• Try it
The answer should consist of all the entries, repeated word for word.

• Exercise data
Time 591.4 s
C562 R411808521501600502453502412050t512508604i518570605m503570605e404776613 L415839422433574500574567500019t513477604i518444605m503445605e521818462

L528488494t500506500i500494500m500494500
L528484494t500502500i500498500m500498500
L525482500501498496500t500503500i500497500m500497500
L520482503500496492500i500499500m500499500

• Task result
Time 591.4 s
C562 R411808521501600502453502412050t512508604i518570605m503570605e404776613 L415839422433574500574567500019t513477604i518444605m503445605e521818462

L528488494t500506500i500494500m500494500
L528484494t500502500i500498500m500498500
L525482500501498496500t500503500i500497500m500497500
L520482503500496492500i500499500m500499500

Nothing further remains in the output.